For Liaisons to Keep in Mind

  • You can make a remarkable difference in how productive your board is with your support.
  • Be careful to keep the boundaries clear between your role and the board’s role.
  • Learning about your board members will help you anticipate their needs and keep things easier for both you and them.
  • Overcommunicate: you live this stuff full-time. Board members do not.
  • Learn as much as you can about board work and roles, including board governance. This will help you anticipate director needs.

Over the years, I have a collaborated with dozens of board liaisons, some talented enough to be running the United Nations. For one offsite retreat that I was facilitating, not only were board members attending, but also a great number of senior staff members, and being over the weekend in the summer, significant others and family members would be there as well. Before I left to travel to the event, I received document that included everyone’s name, role, email, cell number, and the names of their attending guests. It was incredibly helpful, but above and beyond in my opinion. Then when I thought I couldn’t be more impressed, I found out that she had taken note of the favorite drinks and snacks of most of the attendees and made sure that they were available during the retreat. Over the top!
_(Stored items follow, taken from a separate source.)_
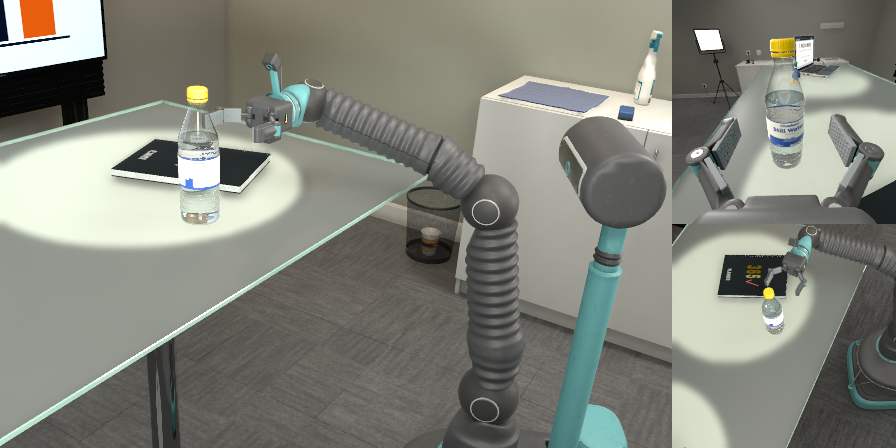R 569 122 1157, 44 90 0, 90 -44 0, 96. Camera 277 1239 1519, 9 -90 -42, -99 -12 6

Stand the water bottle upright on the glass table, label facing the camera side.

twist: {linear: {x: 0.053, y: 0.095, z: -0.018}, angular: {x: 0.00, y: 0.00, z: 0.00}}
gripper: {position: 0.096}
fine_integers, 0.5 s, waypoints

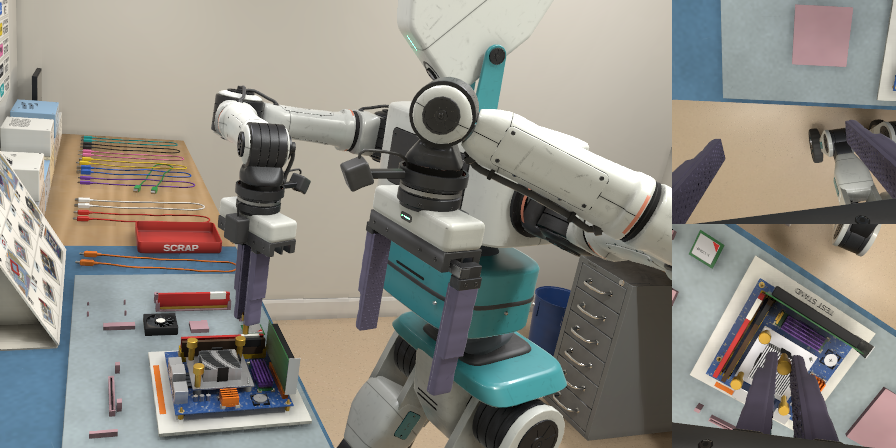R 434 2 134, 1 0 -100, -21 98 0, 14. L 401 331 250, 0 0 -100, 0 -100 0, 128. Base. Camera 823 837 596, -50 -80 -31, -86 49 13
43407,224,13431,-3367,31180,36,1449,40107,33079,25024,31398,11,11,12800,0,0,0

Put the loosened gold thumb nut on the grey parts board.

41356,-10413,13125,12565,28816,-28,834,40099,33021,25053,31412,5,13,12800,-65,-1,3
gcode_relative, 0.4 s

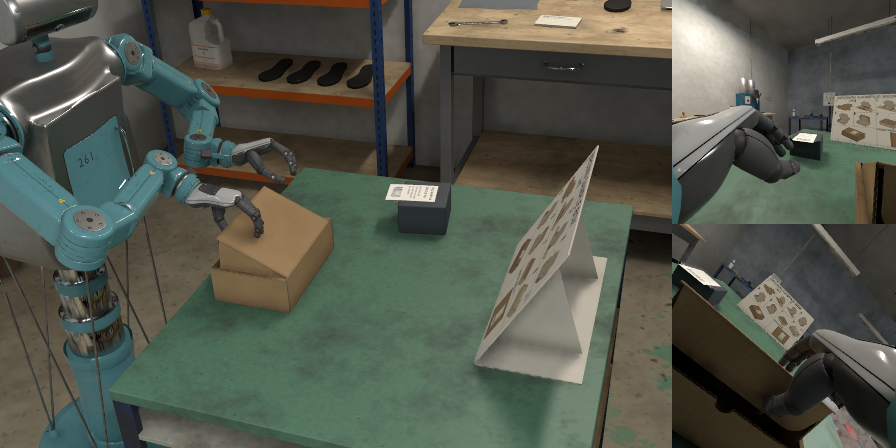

But I’m focusing on the minutia here – beyond all of that, she had a tremendous understanding of board governance and the roles of the directors, and had the ability to anticipate needs and questions that would arise and have things at her fingertips to keep things moving and frictionless.

Oil in the “Well-oiled Machine” … Ghost in the Machine … or Both!

I’m hesitant about the metaphor here, but a great liaison is the oil in a “well-oiled machine.” And I’d like to make sure that they are recognized for their value. I want to make sure that they have the resources they need and the training that they deserve. This is beyond restocking the coffee in the board room. And believe me when I say that I’ve planned and hosted enough board/volunteer conferences in my time to know that this audience drinks A LOT of coffee.

I’d love to hear from the liaison audience here, because I’m sure there are things that I missed. Give us a shout and let us know what you think. The board members need to hear from you. 

Cheers to the “Helpers”! Let’s enable them to be support for our own higher levels of productivity.